Hi Peter,  I think there is a nuance two disentangle – IAMs are confusingly used in two contexts: 1) models that try to optimize for some economically efficient social cost of carbon (and by proxy, climate policies), and 2) those that attempt to simulate plausible futures. Where Pindyck's writing was mostly about the first, most IPCC work regards the second. Still, I absolutely agree with Pindyck's criticisms – they translate well over to the second category. We tried to cover that massive topic in the section about deeply uncertain factors and Robust Decision-Making, but with so few words, it is difficult to fully address those points. 

A further tricky aspect is that of the second type of models, the scenarios that are explored can themselves be misleading or they can limit analysis. Lamontagne et al. (2018) show how a full factorial of input scenarios illustrates that many combinations can lead to the same outcomes. When we don't know how the future will actually unfold, the chosen archetypes clout our assessment.

Another aspect is that the inputs themselves are actually outputs of others. Pielke Jr. and Ritchie (2021) discuss that in Distorting the view of our climate future: The misuse and abuse of climate pathways and scenarios.

All of this is to say: yes, I agree that all models are wrong, but some are useful. Our argument is mainly that through various approaches, we have some understanding of plausible temperature outcomes. We should prepare for all of these to be robustly prepared.

Thanks for posting this! Curious about your thoughts on whether there are highly promising opportunities for mitigating higher end warming, which governments/energy researchers won't take if they focus on lower end warming? (Maybe we don't know because, as you say, relevant research has been neglected?)

(As you might agree, I think that's important for concluding that there's much low-hanging fruit here.)

I would say that there are several promising research directions when it comes to higher end warming:

  1. Exploring in detail what the effects of higher end warming even are. E.g. what are the possible effects on crops, livestock, habitable zones for humans, but also the economy?
  2. How could we cope with such possibly massive changes? Are there precedents in history where we had to undergo such massive changes and did it work?
  3. Taking a deeper look into geo-engineering, especially the potentially very effective, but more out there approaches like e.g. Project Vesta

And those are just a few suggestions from the top of my head. Basically, it boils down to finding out what the effects might really be and how we could cope.

Thanks! Good points.

Would you have more specific hypotheses? :-) Ex: Within geoengineering, carbon capture is one possibility. Do you know of neglected areas regarding other types of geoengineering?

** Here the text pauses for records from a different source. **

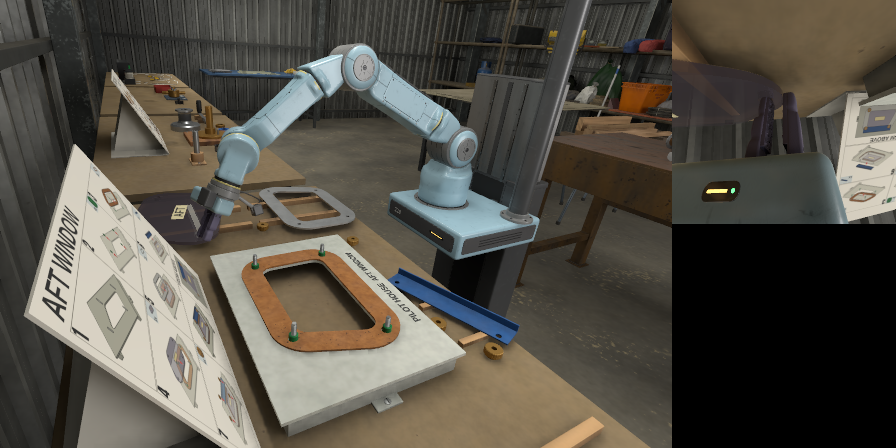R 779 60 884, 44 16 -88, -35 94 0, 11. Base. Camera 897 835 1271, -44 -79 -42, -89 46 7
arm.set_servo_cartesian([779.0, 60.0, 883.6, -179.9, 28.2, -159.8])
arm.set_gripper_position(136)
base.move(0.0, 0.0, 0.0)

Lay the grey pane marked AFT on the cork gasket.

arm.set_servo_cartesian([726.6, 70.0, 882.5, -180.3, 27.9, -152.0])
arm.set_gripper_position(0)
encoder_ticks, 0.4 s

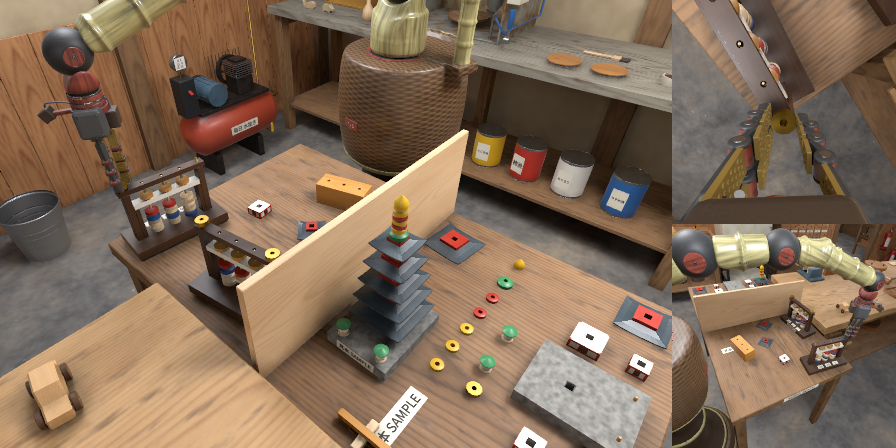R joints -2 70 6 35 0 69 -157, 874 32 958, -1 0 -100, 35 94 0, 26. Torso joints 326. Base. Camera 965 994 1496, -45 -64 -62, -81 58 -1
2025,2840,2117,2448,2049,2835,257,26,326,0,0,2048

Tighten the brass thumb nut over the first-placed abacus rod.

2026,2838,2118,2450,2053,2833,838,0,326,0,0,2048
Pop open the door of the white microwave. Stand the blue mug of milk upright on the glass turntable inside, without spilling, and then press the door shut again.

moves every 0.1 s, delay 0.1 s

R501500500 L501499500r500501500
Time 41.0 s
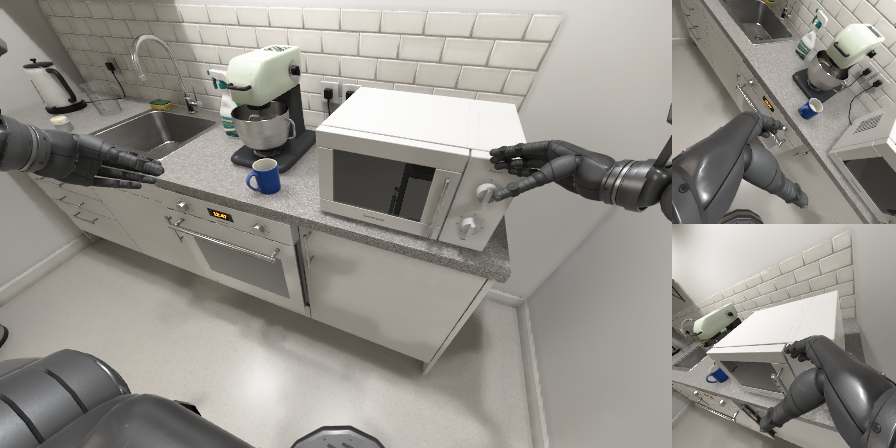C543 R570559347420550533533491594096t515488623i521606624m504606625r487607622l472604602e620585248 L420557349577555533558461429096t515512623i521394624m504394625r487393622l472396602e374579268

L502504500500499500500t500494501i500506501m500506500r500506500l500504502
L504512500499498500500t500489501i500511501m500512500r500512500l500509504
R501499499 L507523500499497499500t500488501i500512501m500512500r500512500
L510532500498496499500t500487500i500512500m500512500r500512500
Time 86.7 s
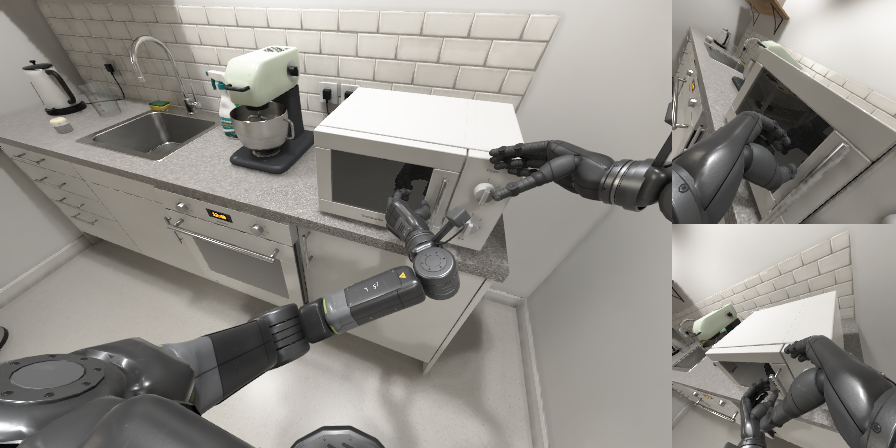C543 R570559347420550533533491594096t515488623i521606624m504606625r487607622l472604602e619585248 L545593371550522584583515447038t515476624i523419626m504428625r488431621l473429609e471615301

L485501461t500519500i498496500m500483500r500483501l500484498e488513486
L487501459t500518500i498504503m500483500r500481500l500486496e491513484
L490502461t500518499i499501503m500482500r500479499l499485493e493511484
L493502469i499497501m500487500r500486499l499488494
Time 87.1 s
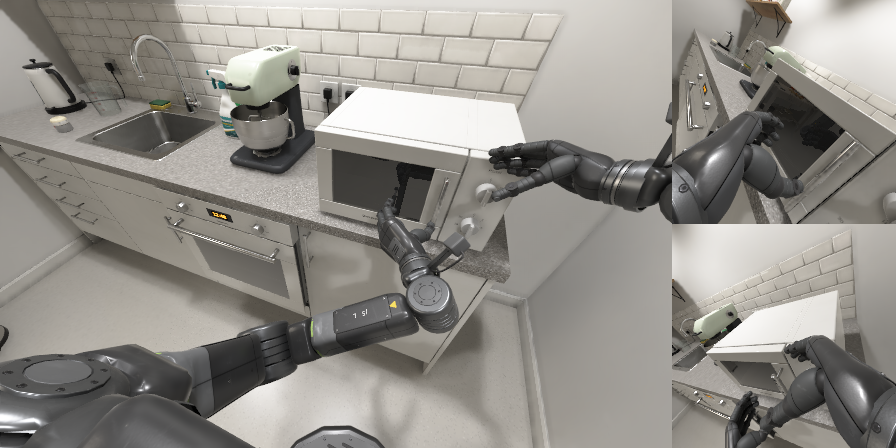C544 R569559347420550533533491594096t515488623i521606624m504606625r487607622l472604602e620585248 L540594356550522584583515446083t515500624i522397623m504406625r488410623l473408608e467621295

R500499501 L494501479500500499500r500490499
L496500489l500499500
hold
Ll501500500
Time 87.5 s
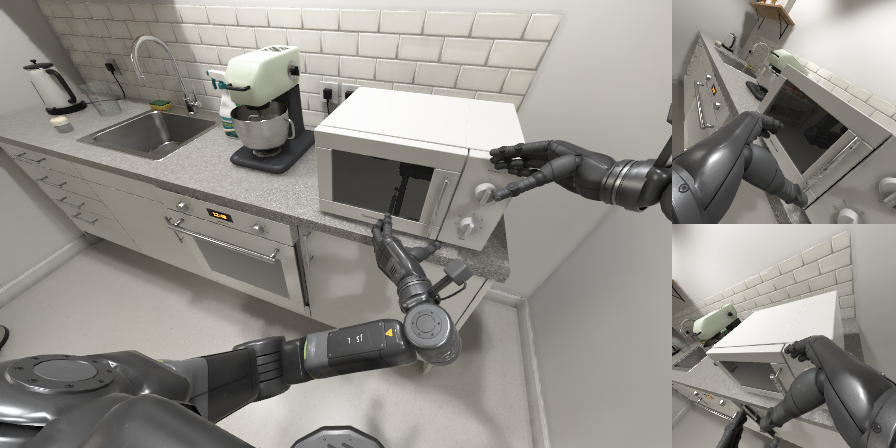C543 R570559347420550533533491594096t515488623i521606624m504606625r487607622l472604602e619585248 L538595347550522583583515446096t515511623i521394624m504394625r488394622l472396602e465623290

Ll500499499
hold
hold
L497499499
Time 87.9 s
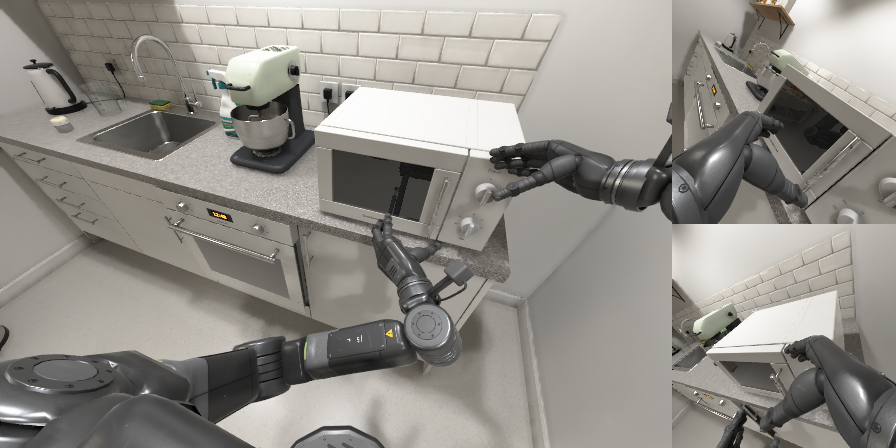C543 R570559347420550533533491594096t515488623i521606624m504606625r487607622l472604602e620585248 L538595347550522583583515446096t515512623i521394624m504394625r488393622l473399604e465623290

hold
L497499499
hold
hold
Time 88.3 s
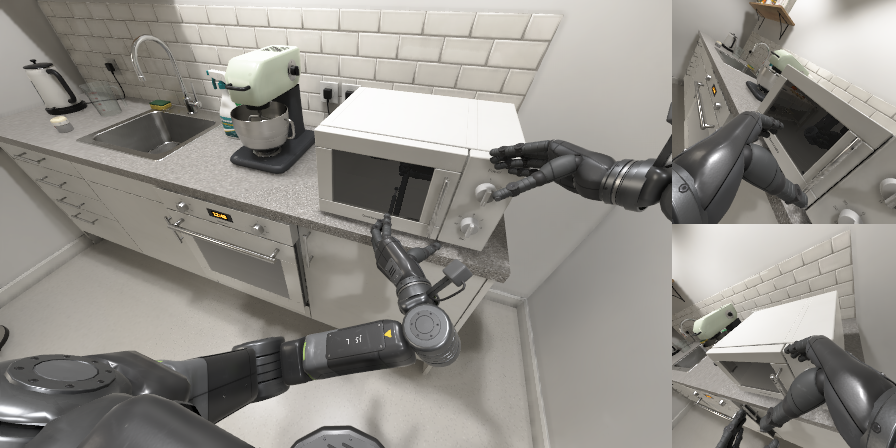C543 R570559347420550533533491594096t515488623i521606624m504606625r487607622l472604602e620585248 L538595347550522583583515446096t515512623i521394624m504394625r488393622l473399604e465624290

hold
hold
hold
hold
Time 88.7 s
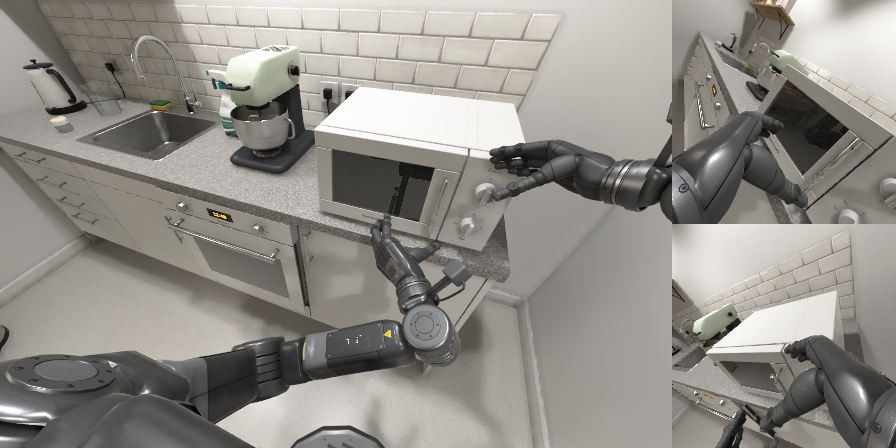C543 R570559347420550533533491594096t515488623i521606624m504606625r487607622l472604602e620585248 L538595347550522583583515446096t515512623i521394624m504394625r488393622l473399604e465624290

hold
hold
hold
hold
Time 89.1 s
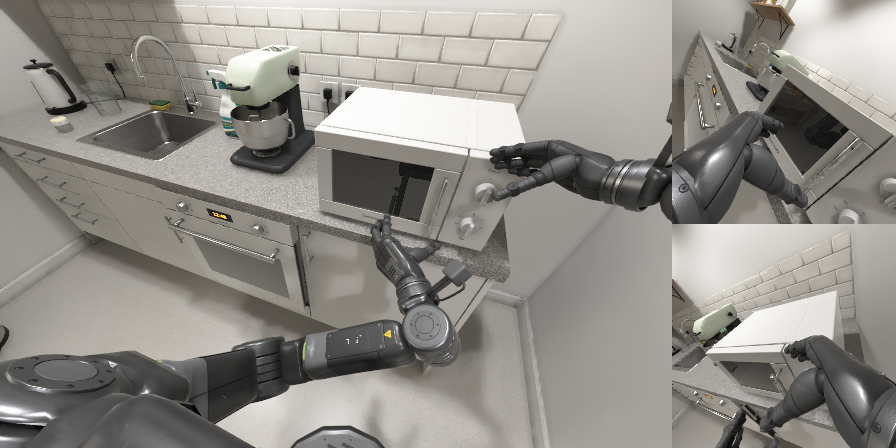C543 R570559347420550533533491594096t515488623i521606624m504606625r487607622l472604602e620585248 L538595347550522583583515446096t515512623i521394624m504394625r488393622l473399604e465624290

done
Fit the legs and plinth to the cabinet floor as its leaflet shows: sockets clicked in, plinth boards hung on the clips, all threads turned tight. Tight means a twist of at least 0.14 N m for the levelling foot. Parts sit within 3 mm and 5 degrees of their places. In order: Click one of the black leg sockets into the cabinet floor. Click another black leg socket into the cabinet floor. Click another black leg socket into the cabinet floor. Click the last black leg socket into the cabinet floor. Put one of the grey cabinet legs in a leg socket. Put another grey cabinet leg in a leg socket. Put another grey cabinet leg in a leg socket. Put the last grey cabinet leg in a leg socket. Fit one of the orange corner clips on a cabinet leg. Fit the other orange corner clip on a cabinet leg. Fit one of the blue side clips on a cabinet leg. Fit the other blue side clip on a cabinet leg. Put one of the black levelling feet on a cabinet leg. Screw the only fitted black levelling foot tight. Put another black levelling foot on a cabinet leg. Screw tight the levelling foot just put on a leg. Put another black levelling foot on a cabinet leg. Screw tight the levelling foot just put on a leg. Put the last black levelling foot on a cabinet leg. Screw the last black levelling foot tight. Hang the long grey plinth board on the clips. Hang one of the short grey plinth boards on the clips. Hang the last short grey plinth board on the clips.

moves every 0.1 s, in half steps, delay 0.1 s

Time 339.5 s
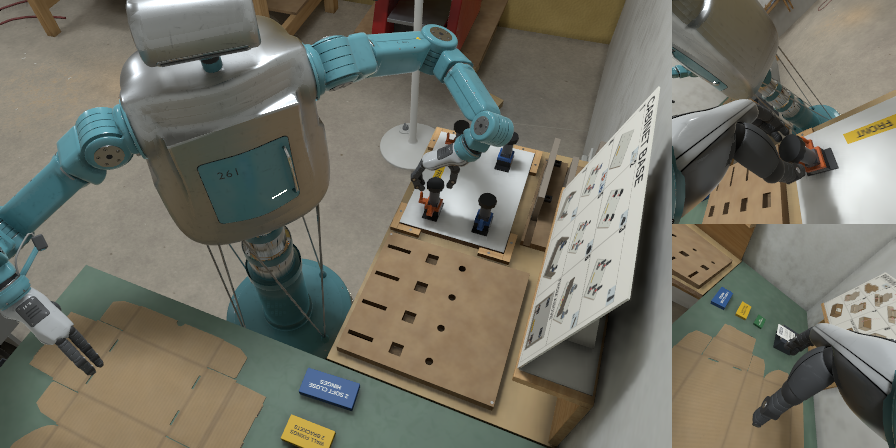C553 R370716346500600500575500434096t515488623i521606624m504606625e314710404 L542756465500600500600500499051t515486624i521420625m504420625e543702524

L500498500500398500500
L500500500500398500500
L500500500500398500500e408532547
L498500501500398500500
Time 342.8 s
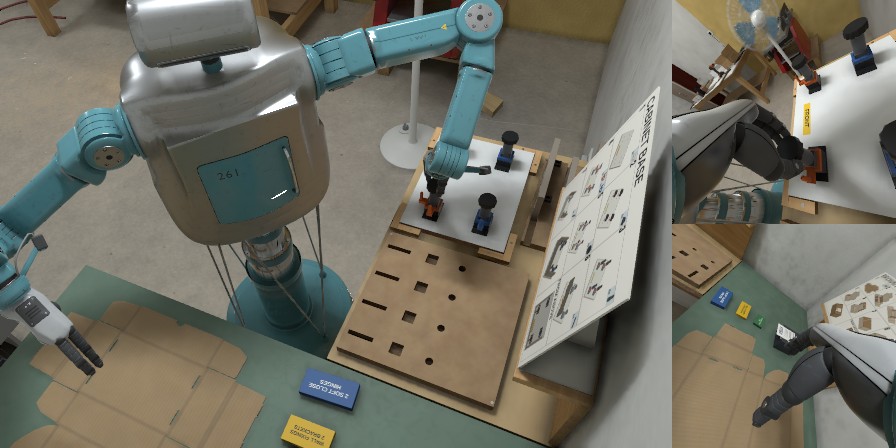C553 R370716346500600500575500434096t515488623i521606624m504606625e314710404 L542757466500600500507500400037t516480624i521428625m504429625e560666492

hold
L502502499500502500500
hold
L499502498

Or within exploring the effects of higher end warming, which crops/livestock do we need more research in? Which industries in the economy?

Thank you for any clarifications!

Unfortunately, I cannot really provide conclusive answers here, as our paper only looked into the amount of research overall, but not into specific topics. Getting an overview of this is basically a major research project itself. However, a student of mine looked into this a bit and her preliminary results seem like it is more of a general problem and not specific to certain fields of research.

It's good to be aware of where you're not an expert. Thank you for being honest!